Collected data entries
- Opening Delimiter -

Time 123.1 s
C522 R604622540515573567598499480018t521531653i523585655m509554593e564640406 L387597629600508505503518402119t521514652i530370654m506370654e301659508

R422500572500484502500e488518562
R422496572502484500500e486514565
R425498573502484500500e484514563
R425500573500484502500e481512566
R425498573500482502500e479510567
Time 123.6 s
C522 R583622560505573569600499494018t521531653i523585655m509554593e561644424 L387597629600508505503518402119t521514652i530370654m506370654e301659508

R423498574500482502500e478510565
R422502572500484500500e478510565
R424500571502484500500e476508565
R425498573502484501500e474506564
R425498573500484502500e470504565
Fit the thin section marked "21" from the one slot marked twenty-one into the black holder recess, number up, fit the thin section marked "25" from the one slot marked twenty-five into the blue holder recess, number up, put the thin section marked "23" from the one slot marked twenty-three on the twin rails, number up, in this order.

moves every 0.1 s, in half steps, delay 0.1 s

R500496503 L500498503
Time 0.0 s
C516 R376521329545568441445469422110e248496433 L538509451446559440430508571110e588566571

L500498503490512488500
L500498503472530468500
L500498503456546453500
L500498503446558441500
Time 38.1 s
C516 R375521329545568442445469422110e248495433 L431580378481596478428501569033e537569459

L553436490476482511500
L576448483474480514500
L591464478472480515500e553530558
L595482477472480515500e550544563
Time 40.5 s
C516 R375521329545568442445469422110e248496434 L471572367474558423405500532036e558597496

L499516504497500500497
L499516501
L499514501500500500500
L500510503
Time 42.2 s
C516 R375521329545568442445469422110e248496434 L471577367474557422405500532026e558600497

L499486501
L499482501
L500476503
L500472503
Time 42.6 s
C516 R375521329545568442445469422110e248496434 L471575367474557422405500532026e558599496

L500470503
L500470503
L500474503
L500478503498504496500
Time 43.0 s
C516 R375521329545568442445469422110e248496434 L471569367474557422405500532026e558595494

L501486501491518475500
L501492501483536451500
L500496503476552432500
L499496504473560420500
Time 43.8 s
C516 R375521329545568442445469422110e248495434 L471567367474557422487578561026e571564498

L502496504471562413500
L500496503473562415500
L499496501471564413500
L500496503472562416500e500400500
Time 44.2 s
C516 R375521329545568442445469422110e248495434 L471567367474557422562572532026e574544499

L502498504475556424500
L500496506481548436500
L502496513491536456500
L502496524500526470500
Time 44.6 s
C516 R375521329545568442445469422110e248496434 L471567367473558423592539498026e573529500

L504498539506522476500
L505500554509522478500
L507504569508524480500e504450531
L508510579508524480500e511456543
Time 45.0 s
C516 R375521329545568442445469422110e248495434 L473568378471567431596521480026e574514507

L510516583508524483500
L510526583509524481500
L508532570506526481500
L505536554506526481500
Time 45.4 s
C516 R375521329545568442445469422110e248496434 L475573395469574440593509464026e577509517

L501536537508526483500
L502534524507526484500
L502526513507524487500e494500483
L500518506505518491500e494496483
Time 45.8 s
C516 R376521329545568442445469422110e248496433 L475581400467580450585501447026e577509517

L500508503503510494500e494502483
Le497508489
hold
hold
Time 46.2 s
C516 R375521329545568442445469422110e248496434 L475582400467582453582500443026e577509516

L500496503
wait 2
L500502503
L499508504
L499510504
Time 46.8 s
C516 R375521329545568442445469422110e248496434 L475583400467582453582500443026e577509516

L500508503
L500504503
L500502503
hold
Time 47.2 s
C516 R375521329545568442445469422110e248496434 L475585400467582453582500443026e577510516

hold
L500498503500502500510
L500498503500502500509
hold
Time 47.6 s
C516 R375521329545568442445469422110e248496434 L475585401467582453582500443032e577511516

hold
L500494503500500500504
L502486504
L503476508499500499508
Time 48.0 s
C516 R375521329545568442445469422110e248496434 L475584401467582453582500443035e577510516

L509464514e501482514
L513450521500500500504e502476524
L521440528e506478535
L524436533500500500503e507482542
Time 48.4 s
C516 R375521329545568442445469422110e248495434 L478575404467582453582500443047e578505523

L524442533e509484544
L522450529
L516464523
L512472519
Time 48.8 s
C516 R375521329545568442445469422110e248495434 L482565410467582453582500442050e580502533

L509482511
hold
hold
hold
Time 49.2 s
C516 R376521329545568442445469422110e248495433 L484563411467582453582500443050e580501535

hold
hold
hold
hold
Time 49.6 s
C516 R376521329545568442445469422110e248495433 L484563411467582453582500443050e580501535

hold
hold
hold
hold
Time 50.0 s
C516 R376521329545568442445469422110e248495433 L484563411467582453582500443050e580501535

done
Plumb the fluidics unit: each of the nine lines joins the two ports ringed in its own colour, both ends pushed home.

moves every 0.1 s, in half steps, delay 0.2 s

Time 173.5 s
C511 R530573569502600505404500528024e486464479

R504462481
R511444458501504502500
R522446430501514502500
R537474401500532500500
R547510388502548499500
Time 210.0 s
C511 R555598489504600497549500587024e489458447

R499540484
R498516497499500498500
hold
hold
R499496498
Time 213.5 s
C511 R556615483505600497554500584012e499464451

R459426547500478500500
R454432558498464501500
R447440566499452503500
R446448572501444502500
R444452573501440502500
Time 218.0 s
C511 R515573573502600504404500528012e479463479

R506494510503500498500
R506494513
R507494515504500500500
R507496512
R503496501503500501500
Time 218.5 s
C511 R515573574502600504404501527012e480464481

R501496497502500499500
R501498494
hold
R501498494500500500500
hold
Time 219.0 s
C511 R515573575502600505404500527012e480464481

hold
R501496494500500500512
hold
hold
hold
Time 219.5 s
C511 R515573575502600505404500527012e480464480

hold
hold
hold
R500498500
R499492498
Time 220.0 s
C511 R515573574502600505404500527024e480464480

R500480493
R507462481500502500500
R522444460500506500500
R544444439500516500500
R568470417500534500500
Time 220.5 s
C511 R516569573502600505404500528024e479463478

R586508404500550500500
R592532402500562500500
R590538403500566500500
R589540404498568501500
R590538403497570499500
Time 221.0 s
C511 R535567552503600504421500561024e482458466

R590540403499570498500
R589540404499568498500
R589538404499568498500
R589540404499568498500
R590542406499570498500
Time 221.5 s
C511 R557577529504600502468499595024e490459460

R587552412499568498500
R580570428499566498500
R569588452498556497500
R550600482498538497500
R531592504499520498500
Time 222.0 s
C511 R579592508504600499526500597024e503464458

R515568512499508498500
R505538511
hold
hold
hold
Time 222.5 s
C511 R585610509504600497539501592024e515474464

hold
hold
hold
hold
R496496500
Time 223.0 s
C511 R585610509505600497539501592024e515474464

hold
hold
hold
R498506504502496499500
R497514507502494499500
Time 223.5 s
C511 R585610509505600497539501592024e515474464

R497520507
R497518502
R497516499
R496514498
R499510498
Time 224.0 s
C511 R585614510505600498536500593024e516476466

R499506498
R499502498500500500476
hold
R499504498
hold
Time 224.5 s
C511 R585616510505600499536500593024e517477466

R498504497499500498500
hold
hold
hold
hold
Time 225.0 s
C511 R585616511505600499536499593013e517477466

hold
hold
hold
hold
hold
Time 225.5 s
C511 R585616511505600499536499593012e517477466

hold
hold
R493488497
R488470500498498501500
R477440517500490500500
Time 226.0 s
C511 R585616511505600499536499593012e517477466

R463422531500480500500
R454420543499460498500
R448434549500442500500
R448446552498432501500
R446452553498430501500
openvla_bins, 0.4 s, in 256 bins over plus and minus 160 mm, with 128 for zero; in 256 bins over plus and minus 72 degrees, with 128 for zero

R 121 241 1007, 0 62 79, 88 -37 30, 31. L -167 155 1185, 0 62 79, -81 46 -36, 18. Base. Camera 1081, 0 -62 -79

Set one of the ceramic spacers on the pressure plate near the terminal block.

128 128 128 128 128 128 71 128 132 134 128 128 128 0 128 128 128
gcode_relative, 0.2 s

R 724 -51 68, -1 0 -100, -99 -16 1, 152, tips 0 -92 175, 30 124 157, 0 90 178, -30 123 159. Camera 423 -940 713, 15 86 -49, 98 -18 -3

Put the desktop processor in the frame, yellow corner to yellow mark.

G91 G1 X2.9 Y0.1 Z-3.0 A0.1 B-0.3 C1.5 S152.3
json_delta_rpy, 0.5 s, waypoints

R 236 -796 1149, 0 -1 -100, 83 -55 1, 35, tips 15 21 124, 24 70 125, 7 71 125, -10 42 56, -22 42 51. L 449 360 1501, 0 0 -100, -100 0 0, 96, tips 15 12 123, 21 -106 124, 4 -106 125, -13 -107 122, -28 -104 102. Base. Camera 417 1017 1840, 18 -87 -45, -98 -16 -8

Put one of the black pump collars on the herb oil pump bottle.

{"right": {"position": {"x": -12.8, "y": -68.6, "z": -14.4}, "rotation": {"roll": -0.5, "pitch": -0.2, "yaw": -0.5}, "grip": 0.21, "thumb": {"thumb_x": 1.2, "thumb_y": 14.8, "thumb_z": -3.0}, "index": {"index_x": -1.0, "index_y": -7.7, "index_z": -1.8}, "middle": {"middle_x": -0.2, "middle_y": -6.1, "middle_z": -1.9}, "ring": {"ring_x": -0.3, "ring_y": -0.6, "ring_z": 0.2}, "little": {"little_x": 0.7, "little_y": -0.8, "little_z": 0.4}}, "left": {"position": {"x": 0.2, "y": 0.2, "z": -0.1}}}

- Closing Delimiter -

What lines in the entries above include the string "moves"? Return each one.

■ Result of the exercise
moves every 0.1 s, in half steps, delay 0.1 s
moves every 0.1 s, in half steps, delay 0.2 s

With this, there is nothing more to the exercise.